Cecilia saw before her Mr. Purcey, rising and falling a little with the oscillation of his A.i. Damyer.

A sense as of having just left a house visited by sickness or misfortune made Cecilia murmur:

“I'm afraid she's not.”

“Bad luck!” said Mr. Purcey. His face fell as far as so red and square a face could fall. “I was hoping perhaps I might be allowed to take them for a run. She's wanting exercise.” Mr. Purcey laid his hand on the flank of his palpitating car. “Know these A.i. Damyers, Mrs. Dallison? Best value you can get, simply rippin' little cars. Wish you'd try her.”

The A.i. Damyer, diffusing an aroma of the finest petrol, leaped and trembled, as though conscious of her master's praise. Cecilia looked at her.

“Yes,” she said, “she's very sweet.”

“Now do!” said Mr. Purcey. “Let me give you a run—Just to please me, I mean. I'm sure you'll like her.”

A little compunction, a little curiosity, a sudden revolt against all the discomfiture and sordid doubts she had been suffering from, made Cecilia glance softly at Mr.
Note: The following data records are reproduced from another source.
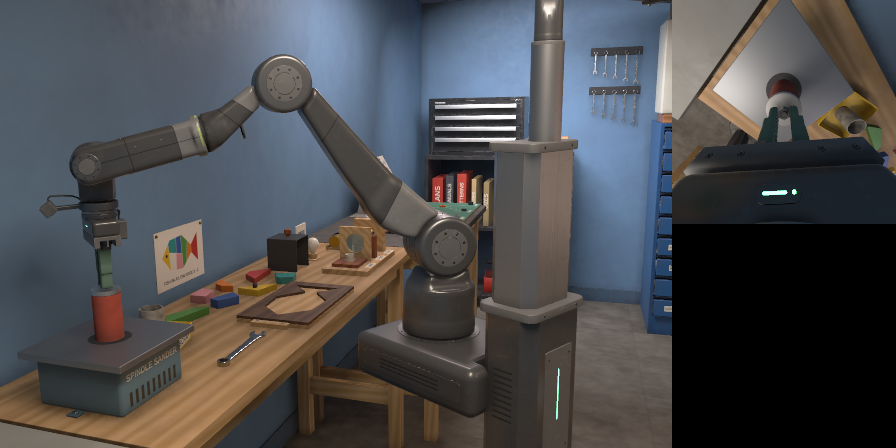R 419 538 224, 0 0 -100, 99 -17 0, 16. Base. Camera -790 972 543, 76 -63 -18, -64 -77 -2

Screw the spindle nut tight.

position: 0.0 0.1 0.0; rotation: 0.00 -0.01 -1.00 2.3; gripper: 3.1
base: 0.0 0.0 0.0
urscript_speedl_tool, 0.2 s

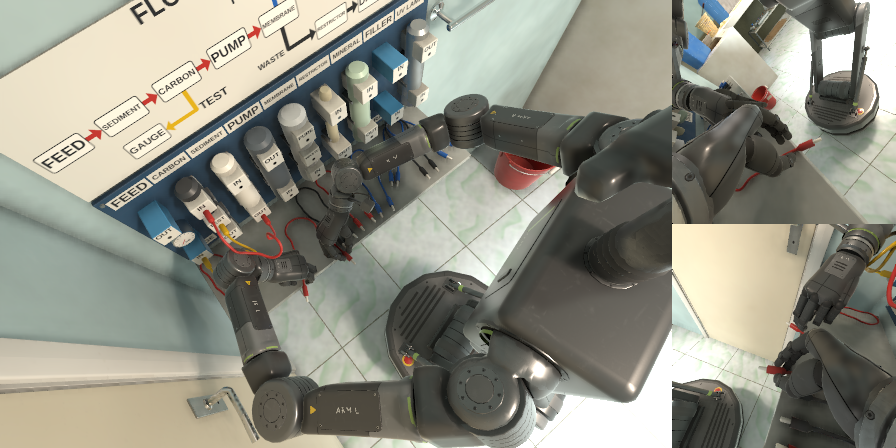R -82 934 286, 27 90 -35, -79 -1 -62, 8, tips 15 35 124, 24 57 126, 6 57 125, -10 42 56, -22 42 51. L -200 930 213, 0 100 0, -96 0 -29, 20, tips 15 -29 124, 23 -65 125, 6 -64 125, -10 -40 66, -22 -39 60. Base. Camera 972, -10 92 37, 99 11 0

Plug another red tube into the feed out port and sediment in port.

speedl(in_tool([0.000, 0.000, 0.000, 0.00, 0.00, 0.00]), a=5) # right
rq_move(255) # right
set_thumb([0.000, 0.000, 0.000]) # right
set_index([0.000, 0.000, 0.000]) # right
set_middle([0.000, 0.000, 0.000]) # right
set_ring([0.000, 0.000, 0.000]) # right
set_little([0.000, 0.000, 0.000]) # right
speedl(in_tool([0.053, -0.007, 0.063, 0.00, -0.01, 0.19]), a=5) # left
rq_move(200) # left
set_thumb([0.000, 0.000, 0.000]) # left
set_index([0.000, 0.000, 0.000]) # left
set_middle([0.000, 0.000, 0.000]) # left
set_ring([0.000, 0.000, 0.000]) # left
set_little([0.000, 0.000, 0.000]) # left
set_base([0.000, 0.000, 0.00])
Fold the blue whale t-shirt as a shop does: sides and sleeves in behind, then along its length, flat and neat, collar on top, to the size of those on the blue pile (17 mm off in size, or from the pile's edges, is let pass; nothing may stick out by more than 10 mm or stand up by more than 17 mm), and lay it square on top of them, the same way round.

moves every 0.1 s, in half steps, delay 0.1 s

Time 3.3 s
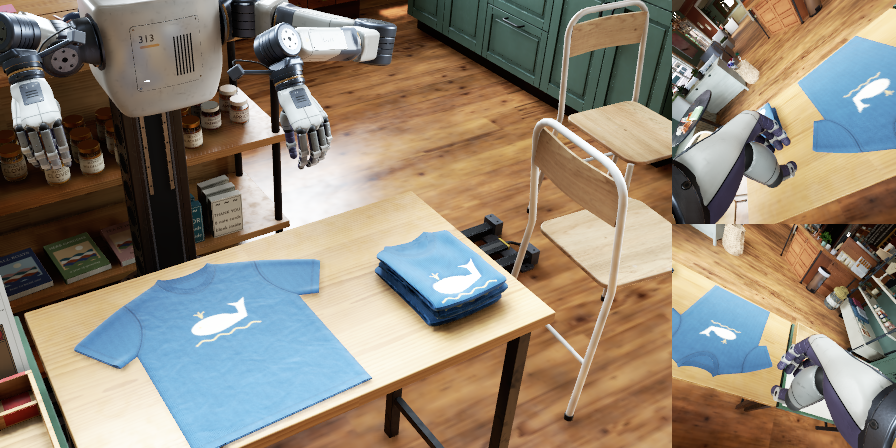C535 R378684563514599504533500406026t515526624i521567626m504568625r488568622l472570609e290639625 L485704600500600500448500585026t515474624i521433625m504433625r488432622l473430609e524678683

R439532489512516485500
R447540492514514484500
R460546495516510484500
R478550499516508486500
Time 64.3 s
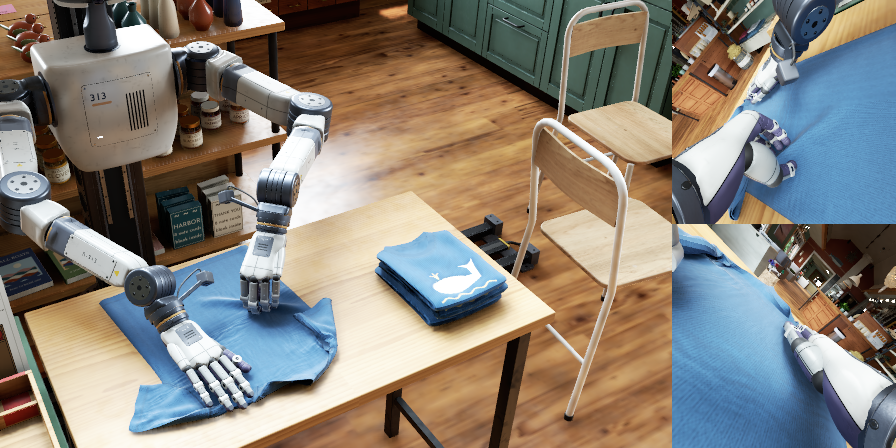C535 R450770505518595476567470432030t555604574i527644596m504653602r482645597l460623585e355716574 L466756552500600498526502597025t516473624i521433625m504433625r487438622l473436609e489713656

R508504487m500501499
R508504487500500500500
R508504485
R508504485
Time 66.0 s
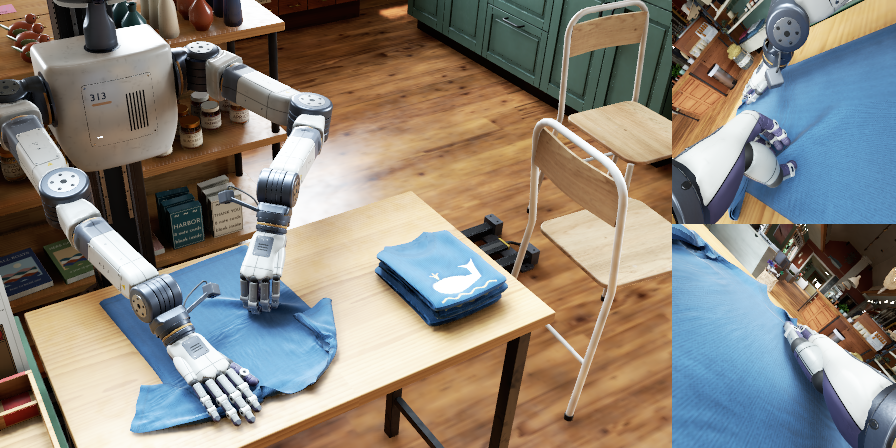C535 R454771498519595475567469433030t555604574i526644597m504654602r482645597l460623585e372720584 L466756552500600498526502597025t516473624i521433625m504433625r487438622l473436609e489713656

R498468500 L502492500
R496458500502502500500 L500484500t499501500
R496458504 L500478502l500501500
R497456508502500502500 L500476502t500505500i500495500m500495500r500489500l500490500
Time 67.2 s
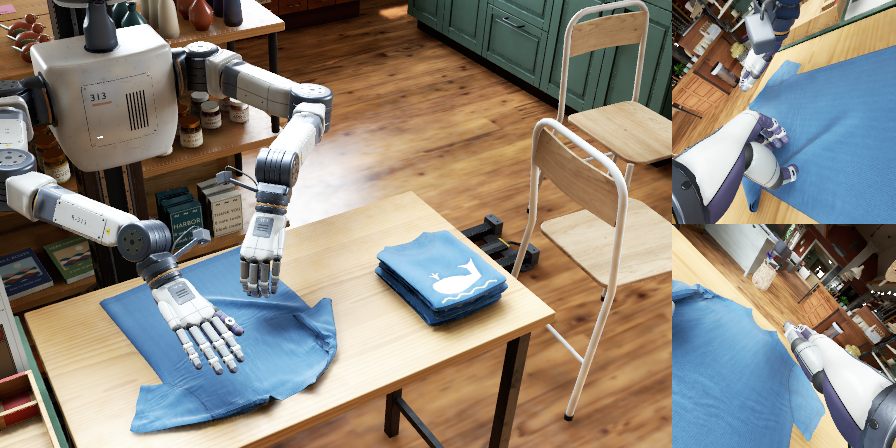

Purcey's figure; almost before she knew it, she was seated in the A.i. Damyer. It trembled, emitted two small sounds, one large scent, and glided forward. Mr. Purcey said:

“That's rippin' of you!”

A postman, dog, and baker's cart, all hurrying at top speed, seemed to stand still; Cecilia felt the wind beating her cheeks. She gave a little laugh.

“You must just take me home, please.”

Mr. Purcey touched the chauffeur's elbow.

“Round the park,” he said. “Let her have it.”

The A.i. Damyer uttered a tiny shriek. Cecilia, leaning back in her padded corner, glanced askance at Mr. Purcey leaning back in his; an unholy, astonished little smile played on her lips.

'What am I doing?' it seemed to say. 'The way he got me here—really! And now I am here I'm just going to enjoy it!'

There were no Hughs, no little model—all that sordid life had vanished; there was nothing but the wind beating her cheeks and the A.i. Damyer leaping under her.

Mr. Purcey said: “It just makes all the difference to me; keeps my nerves in order.”

“Oh,” Cecilia murmured, “have you got nerves.”

Mr. Purcey smiled. When he smiled his cheeks formed two hard red blocks, his trim moustache stood out, and many little wrinkles ran from his light eyes.

“Chock full of them,” he said; “least thing upsets me. Can't bear to see a hungry-lookin' child, or anything.”

A strange feeling of admiration for this man had come upon Cecilia. Why could not she, and Thyme, and Hilary, and Stephen, and all the people they knew and mixed with, be like him, so sound and healthy, so unravaged by disturbing sympathies, so innocent of “social conscience,” so content?

As though jealous of these thoughts about her master, the A.i. Damyer stopped of her own accord.

“Hallo,” said Mr. Purcey, “hallo, I say! Don't you get out; she'll be all right directly.”

“Oh,” said Cecilia, “thanks; but I must go in here, anyhow; I think I'll say good-bye. Thank you so much. I have enjoyed it.”

From the threshold of a shop she looked back. Mr. Purcey, on foot, was leaning forward from the waist, staring at his A.i. Damyer with profound concentration.